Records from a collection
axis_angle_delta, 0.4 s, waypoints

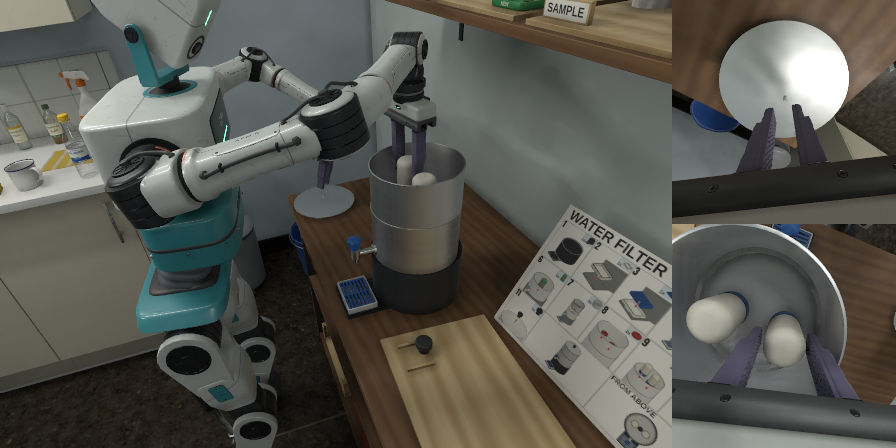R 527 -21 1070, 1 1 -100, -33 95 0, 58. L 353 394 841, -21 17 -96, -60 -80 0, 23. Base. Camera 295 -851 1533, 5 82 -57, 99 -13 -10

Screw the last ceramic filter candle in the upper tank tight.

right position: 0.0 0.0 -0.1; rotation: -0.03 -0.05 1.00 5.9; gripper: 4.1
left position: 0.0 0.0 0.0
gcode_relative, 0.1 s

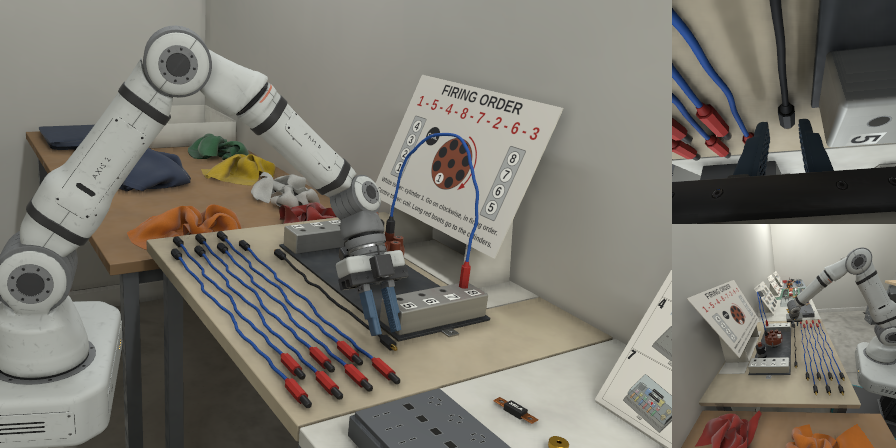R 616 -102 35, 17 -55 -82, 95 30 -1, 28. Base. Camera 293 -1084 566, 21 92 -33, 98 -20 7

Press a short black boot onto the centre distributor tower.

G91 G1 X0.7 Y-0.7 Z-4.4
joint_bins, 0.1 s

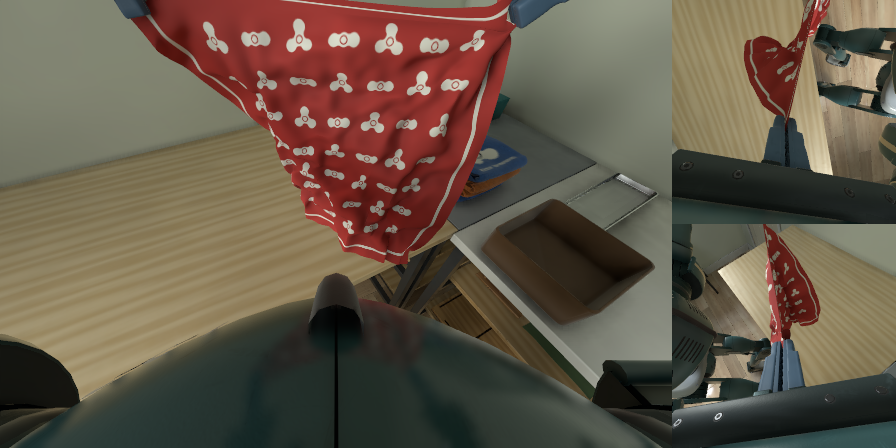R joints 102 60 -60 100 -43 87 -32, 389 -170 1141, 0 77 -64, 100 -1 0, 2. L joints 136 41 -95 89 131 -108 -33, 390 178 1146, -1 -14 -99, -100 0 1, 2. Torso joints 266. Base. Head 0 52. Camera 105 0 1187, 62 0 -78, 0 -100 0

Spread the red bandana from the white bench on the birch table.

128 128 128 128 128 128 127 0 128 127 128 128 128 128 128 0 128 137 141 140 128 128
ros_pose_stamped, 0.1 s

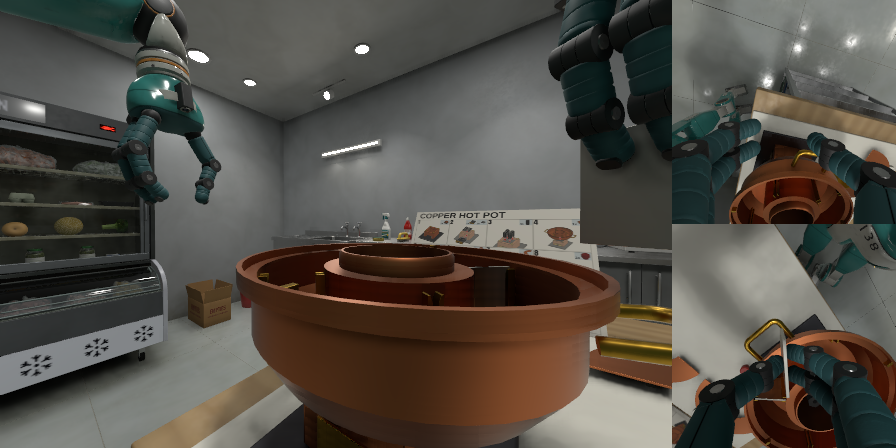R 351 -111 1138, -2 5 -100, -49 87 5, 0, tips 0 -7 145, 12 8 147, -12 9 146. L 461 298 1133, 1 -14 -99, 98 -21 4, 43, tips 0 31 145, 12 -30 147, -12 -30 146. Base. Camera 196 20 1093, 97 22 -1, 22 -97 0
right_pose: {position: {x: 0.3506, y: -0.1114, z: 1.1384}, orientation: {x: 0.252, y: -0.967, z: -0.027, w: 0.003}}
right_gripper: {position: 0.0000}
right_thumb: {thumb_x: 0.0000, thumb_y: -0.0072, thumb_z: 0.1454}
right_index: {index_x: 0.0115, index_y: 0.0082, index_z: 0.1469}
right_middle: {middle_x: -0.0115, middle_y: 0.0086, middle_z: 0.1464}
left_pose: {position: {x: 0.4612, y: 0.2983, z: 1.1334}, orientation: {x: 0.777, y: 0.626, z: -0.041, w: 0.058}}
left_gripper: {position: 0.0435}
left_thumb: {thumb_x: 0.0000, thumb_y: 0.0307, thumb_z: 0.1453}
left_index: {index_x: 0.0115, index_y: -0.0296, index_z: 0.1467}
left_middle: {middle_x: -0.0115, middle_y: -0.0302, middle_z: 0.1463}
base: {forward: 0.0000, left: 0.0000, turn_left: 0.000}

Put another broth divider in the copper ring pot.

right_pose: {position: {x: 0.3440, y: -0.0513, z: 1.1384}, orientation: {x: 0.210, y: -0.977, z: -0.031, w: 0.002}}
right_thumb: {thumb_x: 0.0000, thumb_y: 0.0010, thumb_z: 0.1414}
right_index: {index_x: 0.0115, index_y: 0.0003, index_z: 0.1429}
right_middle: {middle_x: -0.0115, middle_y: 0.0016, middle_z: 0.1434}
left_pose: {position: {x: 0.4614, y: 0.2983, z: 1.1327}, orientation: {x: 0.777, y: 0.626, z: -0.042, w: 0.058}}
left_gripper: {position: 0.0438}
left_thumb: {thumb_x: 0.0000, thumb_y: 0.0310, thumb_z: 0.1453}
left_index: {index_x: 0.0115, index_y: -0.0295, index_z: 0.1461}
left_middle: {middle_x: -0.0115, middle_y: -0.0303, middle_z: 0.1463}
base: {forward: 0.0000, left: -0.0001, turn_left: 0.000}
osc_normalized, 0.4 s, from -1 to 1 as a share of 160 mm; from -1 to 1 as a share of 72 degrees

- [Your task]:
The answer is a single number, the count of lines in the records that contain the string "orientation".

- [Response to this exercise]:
4